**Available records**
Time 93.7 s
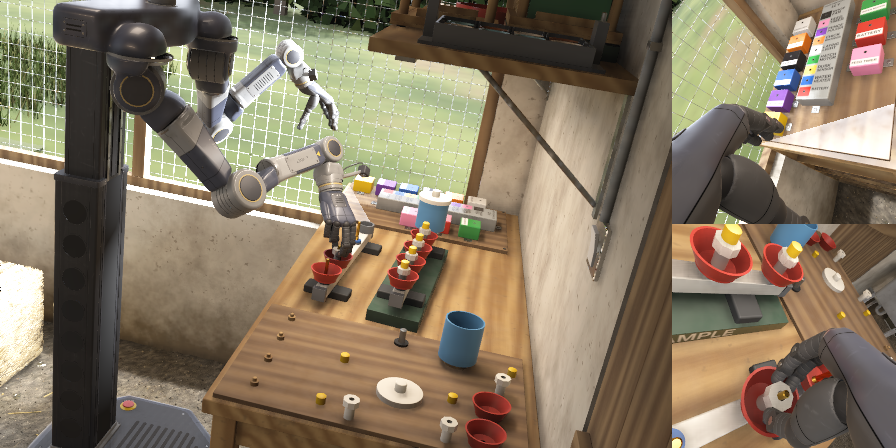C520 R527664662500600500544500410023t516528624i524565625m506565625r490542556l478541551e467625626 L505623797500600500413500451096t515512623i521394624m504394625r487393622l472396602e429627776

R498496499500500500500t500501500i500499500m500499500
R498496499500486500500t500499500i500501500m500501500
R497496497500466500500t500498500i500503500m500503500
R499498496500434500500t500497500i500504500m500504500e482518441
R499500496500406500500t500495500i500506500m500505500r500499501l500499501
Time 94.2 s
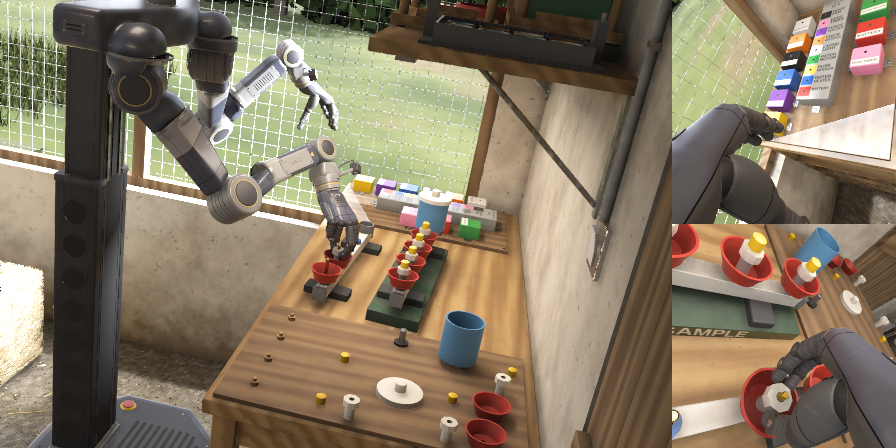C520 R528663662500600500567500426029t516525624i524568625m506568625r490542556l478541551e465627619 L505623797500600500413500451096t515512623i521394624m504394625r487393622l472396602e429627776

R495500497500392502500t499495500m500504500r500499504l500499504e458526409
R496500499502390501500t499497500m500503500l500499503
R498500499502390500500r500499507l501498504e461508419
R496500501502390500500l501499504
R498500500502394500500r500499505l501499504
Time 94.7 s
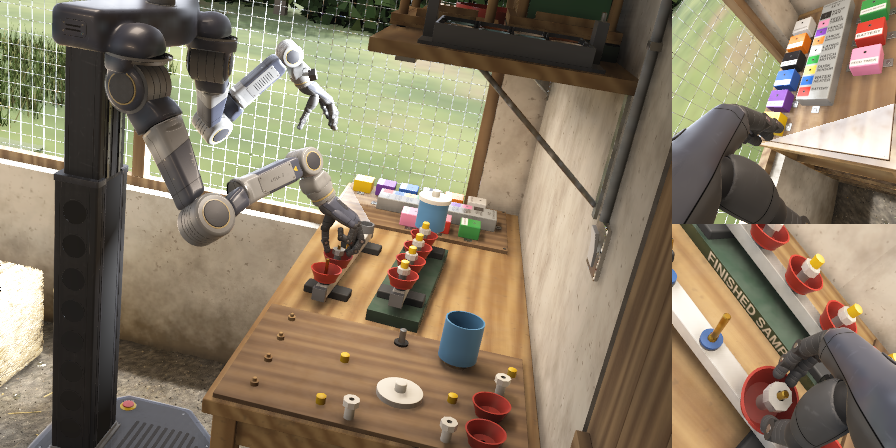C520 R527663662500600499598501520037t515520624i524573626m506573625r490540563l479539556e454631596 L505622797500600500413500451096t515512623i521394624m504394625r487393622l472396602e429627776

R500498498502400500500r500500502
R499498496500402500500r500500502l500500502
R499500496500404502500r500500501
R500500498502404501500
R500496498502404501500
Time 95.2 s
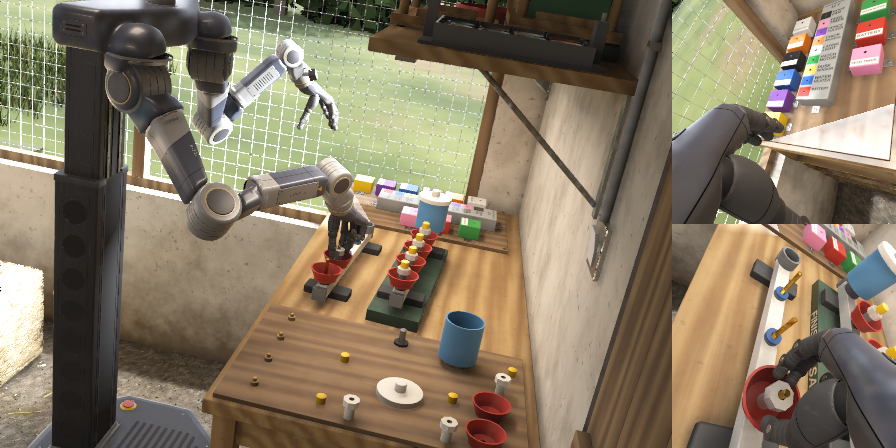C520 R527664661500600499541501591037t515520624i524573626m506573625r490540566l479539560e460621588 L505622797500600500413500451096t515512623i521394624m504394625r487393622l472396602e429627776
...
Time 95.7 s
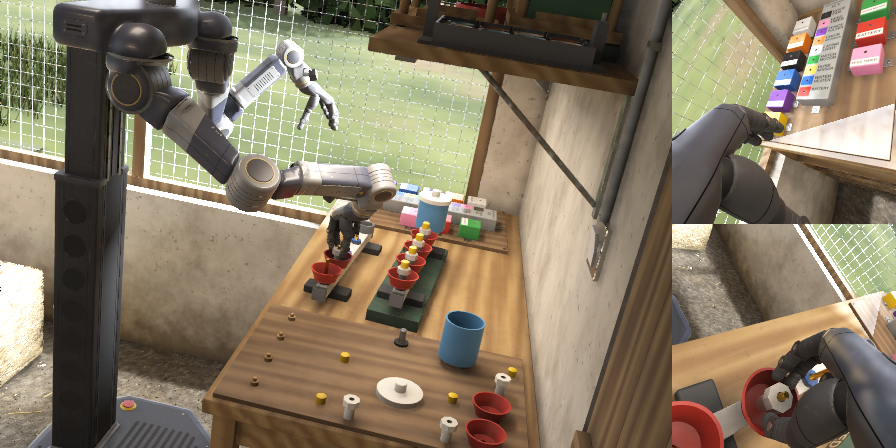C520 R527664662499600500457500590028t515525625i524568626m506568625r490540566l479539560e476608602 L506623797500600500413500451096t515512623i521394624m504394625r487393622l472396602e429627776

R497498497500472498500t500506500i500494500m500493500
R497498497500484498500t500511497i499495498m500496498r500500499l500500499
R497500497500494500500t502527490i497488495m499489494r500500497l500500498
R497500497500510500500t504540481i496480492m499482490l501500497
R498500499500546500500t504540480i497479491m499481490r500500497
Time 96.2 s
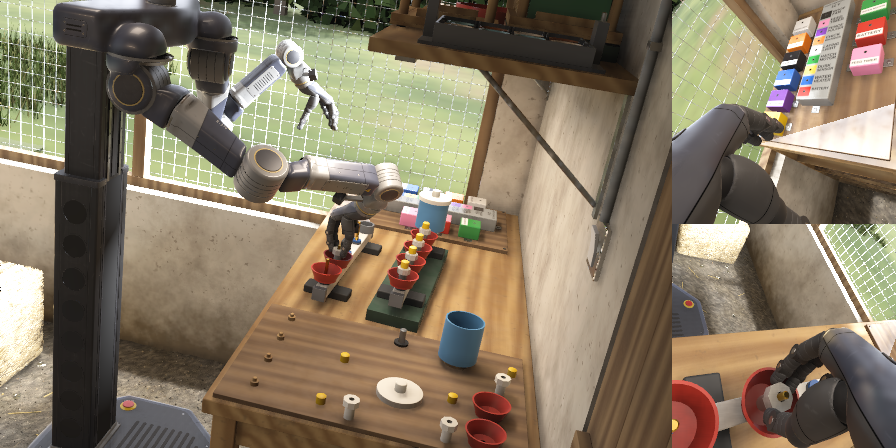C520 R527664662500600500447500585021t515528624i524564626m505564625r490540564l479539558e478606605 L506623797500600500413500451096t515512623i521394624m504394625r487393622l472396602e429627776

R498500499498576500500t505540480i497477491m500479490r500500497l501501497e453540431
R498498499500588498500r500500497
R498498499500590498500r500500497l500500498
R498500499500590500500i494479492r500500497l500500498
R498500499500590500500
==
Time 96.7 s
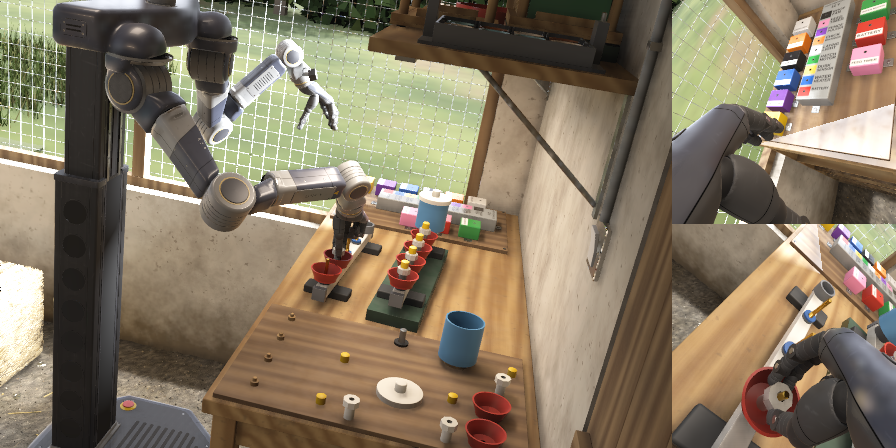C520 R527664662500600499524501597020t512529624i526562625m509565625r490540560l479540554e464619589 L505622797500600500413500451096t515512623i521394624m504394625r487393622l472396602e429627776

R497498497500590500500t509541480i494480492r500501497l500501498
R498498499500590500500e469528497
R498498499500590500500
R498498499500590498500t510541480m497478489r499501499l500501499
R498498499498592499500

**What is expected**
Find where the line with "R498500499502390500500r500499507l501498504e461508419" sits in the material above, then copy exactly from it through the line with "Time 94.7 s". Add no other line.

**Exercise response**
R498500499502390500500r500499507l501498504e461508419
R496500501502390500500l501499504
R498500500502394500500r500499505l501499504
Time 94.7 s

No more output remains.